I wonder if tweaking LuaJIT's optimization parameters (near the bottom of http://luajit.org/running.html ) would make it JIT compile the code more consistently. If you use LÖVE instead of the standalone LuaJIT interpreter you can use jit.opt.start to control them: http://luajit.org/ext_jit.html#jit_opt

OpenResty's fork of LuaJIT has some tweaks to the values of the defaults, maybe those tweaks would be a good thing to test first: https://github.com/openresty/luajit2#up ... parameters

EDIT: I think stripping out all the boilerplate generic code until performance is consistently good is probably a good idea, at the very least it will help you figure out what's causing the performance drop.

raidho36 · Post by **raidho36** » Tue Jan 07, 2020 2:42 am

You're doing too few runs. Increase number of iterations until it takes more than a minute to execute. If a very rough ballpark estimate numbers are acceptable, a several seconds long run would suffice. That said, in your particular scenario this just scales the amount of time, it runs either fast or extremely slowly.

As for math library, geometrical operations between dimensions are totally incompatible so you might as well write entirely separate libraries.

nameless tee · Post by **nameless tee** » Tue Jan 07, 2020 2:58 am

Thanks to all of you for reproducing the problem and having a look at it!

ReFreezed: It seems to me that for my use case the multiple arguments/returns solution is not a good match. It doesn't solve the problem of efficiently allocating large data structures containing many vecs/matrices/whatever and it doesn't help much with writing code either as types get larger (like matrices).

grump: AFAIK ivans profiler uses Luas debug.* functions, which causes a lot of overhead and messes with LuaJITs behaviour, so it won't help much with this problem.

pgimeno: After reading your post I tried to understand the output of luajit -jdump and luajit -jv but without much success. To my surprise your patch does not appear to speed anything up on my machine. I tried it with both LuaJIT 2.0.5 and LuaJIT 2.1 compiled from the git repository (it's amazing that a project like LuaJIT compiles without dependencies or other hiccups!).

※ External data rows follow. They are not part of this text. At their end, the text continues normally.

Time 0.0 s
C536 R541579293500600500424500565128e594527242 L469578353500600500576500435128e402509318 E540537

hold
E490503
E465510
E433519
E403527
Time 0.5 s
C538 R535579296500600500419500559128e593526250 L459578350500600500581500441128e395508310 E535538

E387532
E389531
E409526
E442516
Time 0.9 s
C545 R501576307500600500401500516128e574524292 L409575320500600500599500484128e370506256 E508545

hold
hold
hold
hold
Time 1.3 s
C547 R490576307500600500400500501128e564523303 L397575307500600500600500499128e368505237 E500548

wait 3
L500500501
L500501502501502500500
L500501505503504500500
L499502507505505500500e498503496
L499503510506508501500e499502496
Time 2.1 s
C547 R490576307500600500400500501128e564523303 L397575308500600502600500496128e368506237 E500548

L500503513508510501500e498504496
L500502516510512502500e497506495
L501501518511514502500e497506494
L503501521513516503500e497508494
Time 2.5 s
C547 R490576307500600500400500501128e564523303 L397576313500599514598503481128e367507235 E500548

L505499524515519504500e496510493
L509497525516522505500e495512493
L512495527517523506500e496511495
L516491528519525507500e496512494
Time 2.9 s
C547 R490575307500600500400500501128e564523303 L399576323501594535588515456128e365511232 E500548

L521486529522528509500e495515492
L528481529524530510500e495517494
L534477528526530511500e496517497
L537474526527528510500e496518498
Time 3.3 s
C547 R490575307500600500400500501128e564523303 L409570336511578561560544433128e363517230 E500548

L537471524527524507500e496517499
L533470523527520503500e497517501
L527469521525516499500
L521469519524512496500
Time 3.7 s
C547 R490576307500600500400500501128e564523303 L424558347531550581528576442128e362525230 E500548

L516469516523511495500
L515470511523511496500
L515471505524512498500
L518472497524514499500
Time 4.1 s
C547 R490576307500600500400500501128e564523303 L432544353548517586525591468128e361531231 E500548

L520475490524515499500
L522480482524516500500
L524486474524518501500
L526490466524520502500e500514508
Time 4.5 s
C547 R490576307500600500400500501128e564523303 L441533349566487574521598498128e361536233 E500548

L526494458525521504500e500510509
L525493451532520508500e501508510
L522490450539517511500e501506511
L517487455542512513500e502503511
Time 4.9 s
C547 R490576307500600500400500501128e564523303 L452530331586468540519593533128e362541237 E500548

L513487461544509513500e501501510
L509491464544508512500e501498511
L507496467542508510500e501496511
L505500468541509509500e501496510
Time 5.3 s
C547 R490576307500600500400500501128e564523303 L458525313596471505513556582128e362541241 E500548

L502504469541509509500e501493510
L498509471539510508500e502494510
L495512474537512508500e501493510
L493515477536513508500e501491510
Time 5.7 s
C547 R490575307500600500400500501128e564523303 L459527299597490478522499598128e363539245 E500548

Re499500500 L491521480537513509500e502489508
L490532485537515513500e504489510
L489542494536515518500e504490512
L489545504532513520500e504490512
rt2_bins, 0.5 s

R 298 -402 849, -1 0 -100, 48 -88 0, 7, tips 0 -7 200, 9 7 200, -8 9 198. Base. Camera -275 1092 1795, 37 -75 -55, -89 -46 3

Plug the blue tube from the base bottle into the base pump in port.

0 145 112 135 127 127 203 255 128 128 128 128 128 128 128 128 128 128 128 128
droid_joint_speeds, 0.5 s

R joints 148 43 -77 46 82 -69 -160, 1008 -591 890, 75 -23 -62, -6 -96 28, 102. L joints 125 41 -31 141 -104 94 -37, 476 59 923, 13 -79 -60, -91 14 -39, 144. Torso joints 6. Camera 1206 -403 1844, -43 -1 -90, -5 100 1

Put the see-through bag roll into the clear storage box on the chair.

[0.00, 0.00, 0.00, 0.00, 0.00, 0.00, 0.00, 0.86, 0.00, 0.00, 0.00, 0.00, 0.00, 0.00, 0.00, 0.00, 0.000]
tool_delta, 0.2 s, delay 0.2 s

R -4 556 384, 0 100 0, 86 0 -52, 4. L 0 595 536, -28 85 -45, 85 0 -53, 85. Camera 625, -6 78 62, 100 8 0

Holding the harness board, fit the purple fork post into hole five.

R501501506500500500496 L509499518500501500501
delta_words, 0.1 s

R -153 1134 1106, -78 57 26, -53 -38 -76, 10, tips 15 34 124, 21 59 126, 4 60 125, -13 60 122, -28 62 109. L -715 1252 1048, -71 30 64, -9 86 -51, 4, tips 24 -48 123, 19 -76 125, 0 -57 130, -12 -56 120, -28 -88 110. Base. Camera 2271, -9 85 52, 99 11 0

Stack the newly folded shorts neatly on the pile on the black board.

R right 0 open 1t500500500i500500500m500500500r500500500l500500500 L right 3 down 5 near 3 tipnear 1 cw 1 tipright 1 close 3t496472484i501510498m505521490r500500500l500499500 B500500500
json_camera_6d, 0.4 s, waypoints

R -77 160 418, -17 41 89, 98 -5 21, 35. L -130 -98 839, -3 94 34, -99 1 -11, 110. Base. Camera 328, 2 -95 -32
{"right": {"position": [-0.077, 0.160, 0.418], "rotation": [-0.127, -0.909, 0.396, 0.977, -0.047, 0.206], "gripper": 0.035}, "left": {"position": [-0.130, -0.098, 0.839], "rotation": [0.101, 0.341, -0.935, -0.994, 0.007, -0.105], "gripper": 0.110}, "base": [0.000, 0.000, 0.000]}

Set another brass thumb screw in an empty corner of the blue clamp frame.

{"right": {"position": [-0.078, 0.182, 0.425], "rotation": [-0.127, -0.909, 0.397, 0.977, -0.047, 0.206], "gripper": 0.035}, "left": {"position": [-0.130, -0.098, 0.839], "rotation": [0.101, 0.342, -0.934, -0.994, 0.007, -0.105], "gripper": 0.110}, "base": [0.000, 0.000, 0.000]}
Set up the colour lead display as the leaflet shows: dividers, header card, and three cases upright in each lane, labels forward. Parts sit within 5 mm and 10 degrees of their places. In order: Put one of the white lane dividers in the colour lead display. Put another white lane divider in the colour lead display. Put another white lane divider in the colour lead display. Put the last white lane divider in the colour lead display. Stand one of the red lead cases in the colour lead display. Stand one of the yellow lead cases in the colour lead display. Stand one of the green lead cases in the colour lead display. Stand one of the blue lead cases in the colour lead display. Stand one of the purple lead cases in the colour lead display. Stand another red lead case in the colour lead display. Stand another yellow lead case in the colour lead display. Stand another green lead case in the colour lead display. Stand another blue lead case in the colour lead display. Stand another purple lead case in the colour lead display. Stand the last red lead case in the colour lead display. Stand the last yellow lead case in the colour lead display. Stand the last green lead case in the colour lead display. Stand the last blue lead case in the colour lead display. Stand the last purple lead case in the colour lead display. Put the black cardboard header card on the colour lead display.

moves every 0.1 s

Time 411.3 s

The -jdump idea led me down the rabbit hole of trying other options like -jv and the sampling profiler that comes with 2.1. I used it with the simplified code that is attached to this post.

slime: I did play around with jit.opt.start and also tried setting some of the optimization parameters mentioned in http://luajit.org/running.html but did not notice any obvious changes. Judging the effect of these kind of changes is tricky, though. For example when I added jit.opt.start in one of the main.luas I experimented with (I'm starting to loose track of the variations I've tried) the likelihood of fast runs went up, but when I replaced the lines with function calls that do effectively nothing (collectgarbage("count")) the results were just as good.

Smaller example:

I've attached a smaller example that demonstrates the issue. This time it's a love file that can actually be run directly.

The main.lua contains not only the "benchmark" but also a loop that generates a bunch of seemingly useless functions. I included this to simulate the effect the preprocessor might have had in the previous example. When the useless-function-generator is not included, performance is consistently bad.
The main_nolove.lua is a variation of the main.lua that can run without love. It can also run with love, but just adding the without-love functionality significantly changed the likelihood of getting a fast run, so it has to be in a separate file.
vec.lua contains a simple definition of a vector type with two methods.
statistics.py is optional and requires python3 and matplotlib. The extracted test_small.love must be the working directory. It rewrites the main.lua to use different (exponentially spaced) numbers for the iteration count of the seemingly-useless-function-generator and records the average timing of the "benchmark".
statistics.json contains the results generated from letting this run for a day.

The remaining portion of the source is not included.